In fact, there are three calls of beast::get_abstract_clock() in src/ripple, one of which is in wrapper ripple::stopwatch(), which itself has 23 more calls. There are even more direct calls into standard library clocks, e.g. std::chrono::system_clock::now(). Some are through type aliases, which makes them difficult to count.

Am I perceiving this situation correctly? That our direct calls to beast::get_abstract_clock() and std::chrono::{system_clock,steady_clock,high_resolution_clock}::now() make our components untestable?

If it is, then I see two ways to fix it:

• Make every component that needs a clock take and hold a reference to a beast::abstract_clock the way the aged containers do. This is not my preferred approach. It is parameter drilling, which I hate, and it would expand the blast radius to more components than the next method, which I prefer.
• Use a thread-local global for the clock. In fact, a different global for each clock (system clock, steady clock, seconds clock, and any other clock). All callers can get the time through a static global function, they don't have to hold any references, and you can easily substitute manual clocks in tests.

But it's not just our components we need to worry about. We need to be able to give manual clocks to all of our time-sensitive dependencies. The only one that comes to mind is Boost.Asio, but it is everywhere. I found an explanation from the creator on how to define and pass a manual clock for boost::asio::basic_deadline_timer, but we don't use that. We use boost::asio::basic_waitable_timer, which accepts a different traits type parameter whose relationship to the one explained in the blog post is unclear to me.

Thoughts?

[HowardHinnant]

Nice summary!

An additional observation: beast::abstract_clock and its subtypes such as beast::manual_clock do not meet the Cpp17Clock requirements because of the non-static member now(). This doesn't make them bad clocks. But it does mean that these clocks can not be used in the std concurrency library. Examples include std::condition_variable::wait_until and std::this_thread::sleep_until.

So no clock is perfect, and sometimes we have to choose between testability and usability with the std concurrency library.

On a positive note, if we accidentally use a non-Cpp17Clock with the concurrency library, it is a compile-time error, not a run-time error. And we now have a trait to test for the Cpp17Clock requirements: std::is_clock.

[thejohnfreeman]

Good point about std concurrency. I see two options then for manual clocks.

1. Thread-local globals: Substitute clock types have a static now() method that returns the time point pointed-to by a non-const thread-local pointer. The time point can be std::atomic to make it thread-safe. Relaxed ordering should be sufficient, deferring synchronization to callers.

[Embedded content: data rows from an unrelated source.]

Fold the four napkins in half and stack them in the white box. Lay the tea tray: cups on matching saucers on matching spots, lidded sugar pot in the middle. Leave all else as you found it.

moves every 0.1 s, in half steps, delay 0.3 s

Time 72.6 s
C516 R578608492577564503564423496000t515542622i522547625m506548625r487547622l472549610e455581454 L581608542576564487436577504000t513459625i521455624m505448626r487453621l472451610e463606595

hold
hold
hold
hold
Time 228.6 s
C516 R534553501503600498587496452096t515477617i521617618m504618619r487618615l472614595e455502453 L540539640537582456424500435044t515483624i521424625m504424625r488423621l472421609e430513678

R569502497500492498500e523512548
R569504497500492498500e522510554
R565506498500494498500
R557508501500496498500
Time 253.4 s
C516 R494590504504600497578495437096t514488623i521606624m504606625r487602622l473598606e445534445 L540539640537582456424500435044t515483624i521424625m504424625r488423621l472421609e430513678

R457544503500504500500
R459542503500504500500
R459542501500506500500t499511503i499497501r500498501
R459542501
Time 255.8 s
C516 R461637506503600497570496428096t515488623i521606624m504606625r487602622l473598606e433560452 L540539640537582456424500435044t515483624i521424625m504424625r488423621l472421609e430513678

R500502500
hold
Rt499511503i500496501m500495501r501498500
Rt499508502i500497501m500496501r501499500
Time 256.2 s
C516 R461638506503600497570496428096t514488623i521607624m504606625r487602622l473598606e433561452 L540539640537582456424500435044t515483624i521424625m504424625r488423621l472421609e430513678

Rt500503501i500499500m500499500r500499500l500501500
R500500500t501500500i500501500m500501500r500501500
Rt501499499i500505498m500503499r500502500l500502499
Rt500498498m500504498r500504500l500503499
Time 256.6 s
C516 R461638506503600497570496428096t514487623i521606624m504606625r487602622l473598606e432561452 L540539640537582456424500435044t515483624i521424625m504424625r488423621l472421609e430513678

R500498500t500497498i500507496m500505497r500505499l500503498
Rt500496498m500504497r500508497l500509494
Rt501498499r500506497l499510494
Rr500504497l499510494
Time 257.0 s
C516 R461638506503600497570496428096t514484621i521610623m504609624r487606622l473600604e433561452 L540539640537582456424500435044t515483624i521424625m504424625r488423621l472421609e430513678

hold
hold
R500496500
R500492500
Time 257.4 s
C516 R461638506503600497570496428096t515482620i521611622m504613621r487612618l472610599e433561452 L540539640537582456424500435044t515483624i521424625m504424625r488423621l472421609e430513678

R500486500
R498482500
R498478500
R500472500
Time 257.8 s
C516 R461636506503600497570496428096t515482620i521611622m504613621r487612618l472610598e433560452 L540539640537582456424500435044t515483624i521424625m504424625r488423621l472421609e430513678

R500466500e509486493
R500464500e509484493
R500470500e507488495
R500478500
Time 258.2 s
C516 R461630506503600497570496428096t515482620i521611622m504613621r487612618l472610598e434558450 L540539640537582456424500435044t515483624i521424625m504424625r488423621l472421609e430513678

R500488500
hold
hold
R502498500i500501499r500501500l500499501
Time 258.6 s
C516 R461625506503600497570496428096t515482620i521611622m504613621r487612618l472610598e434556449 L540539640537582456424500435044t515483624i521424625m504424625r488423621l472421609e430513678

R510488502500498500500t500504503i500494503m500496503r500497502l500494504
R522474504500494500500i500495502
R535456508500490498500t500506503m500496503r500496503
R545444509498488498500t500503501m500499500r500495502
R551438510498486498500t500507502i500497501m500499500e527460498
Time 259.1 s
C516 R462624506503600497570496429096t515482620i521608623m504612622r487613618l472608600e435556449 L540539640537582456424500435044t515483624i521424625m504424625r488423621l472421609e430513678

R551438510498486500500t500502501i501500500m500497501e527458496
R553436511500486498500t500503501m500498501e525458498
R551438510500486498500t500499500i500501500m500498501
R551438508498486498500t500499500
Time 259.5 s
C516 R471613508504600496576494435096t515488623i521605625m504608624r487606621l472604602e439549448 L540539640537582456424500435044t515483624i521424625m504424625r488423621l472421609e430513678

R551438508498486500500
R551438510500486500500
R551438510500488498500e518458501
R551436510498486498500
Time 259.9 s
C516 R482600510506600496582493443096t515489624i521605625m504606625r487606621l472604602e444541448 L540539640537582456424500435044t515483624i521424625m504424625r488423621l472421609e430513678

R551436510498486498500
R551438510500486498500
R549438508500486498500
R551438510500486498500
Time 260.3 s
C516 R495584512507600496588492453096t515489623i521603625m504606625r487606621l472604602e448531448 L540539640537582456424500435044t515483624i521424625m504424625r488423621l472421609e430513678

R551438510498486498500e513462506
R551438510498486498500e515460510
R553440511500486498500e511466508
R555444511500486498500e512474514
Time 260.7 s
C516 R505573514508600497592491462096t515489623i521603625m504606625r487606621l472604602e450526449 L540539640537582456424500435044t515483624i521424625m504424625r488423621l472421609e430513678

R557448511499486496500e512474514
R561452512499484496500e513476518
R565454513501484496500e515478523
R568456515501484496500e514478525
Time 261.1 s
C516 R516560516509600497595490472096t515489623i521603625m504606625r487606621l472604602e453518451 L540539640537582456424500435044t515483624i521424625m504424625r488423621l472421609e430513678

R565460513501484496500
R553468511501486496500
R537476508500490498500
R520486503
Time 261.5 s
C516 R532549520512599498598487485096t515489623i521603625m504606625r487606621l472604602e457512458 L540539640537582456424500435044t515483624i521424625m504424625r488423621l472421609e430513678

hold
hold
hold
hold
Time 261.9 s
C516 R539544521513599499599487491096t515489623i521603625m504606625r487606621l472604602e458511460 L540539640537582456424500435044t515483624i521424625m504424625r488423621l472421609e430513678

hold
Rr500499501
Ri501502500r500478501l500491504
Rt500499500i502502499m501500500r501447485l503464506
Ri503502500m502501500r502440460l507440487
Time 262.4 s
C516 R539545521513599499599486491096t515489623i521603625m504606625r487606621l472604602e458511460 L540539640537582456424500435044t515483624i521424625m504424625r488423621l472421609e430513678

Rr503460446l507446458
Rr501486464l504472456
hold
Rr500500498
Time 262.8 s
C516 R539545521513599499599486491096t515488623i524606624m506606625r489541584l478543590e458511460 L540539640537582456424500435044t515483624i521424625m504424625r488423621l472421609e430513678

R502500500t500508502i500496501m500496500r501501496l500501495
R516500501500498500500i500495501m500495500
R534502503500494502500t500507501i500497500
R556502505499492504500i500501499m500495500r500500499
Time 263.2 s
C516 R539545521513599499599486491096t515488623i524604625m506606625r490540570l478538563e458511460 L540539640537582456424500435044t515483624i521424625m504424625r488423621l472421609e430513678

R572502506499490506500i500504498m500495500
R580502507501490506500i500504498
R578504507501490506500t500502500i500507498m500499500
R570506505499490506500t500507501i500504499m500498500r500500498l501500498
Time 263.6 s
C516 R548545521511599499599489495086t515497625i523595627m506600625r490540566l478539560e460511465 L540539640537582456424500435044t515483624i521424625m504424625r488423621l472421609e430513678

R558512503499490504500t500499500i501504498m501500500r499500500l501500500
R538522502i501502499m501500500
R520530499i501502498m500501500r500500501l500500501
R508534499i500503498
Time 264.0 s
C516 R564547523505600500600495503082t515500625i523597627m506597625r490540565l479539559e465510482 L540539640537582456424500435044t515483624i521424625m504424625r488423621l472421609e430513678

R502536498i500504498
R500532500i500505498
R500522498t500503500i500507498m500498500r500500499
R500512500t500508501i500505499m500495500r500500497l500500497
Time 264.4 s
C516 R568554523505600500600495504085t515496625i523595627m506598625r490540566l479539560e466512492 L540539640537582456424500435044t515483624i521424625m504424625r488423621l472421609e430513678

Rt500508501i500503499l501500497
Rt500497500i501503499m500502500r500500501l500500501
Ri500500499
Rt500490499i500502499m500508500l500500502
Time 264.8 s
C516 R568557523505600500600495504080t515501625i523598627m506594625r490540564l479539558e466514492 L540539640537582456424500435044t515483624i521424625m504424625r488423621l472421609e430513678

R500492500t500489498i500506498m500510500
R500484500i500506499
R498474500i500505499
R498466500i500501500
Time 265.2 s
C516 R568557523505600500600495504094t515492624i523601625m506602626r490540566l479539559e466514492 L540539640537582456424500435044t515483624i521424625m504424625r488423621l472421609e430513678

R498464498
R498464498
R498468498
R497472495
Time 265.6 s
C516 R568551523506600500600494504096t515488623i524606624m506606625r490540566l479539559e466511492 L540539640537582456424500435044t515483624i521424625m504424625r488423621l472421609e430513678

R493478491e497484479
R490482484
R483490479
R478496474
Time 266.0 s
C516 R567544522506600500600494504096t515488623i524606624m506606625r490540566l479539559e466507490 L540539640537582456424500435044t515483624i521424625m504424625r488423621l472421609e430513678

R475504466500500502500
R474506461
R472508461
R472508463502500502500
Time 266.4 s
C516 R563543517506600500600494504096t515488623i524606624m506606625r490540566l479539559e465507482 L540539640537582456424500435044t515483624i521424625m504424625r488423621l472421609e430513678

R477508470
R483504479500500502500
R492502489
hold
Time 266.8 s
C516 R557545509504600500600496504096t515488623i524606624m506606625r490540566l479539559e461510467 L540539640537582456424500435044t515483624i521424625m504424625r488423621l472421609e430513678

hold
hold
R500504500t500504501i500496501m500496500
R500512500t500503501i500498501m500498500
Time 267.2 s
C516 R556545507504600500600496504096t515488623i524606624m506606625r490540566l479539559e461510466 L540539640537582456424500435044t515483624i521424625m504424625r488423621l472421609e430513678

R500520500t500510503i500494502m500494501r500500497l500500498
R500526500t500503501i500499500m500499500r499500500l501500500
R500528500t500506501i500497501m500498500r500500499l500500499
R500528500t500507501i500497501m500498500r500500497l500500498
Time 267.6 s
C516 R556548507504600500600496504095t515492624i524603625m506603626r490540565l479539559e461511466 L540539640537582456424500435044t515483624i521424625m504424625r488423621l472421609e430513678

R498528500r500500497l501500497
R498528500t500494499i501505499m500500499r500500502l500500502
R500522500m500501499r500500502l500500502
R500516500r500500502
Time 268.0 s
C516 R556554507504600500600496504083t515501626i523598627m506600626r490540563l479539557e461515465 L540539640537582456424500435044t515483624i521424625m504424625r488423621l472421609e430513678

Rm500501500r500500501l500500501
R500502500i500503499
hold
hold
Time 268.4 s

thread_local std::atomic<time_point>* now_;
struct manual_clock {
    static time_point now() {
        return now_->load(std::memory_order_relaxed);
    }
}

We must be careful passing these clocks to components like Boost.Asio. The clock's behavior depends on the thread in which it is called. If we do not carefully control the initialization and waking of worker threads, to make sure the correct clock is in place at the start of execution, then callers will read either the wrong time point (bug) or no time point (UB, likely segfault).

2. Static globals: Substitute clock types have a tag type parameter. Each instance has its own static non-const time point member, again atomic.

template <std::size_t id>
struct manual_clock {
    static std::atomic<time_point> now_;
    static time_point now() {
        return now_.load(std::memory_order_relaxed);
    }
}

The same clock type is no longer an interface to multiple clock values, but we must still be careful. Each test will be tied to a specific clock ID, and two tests with the same clock ID cannot execute concurrently. One possibly disqualifying disadvantage of this approach is that the clock type parameter needs to invade every context.

If performance is a concern and mutable clocks are not necessary in a build, then we can conditionally compile the substitute types as type aliases to the std types.

[Bronek]

In general I like being explicit with all the inputs (because that makes automated testing easier to manage) but you are right that for the clock it would be excessive. Putting it in a thread local static seems sensible to me.

[RichardAH]

Why not just a volatile word-aligned uint64_t that's updated by one thread, and can be read by any thread at any time? You get atomicity for free here.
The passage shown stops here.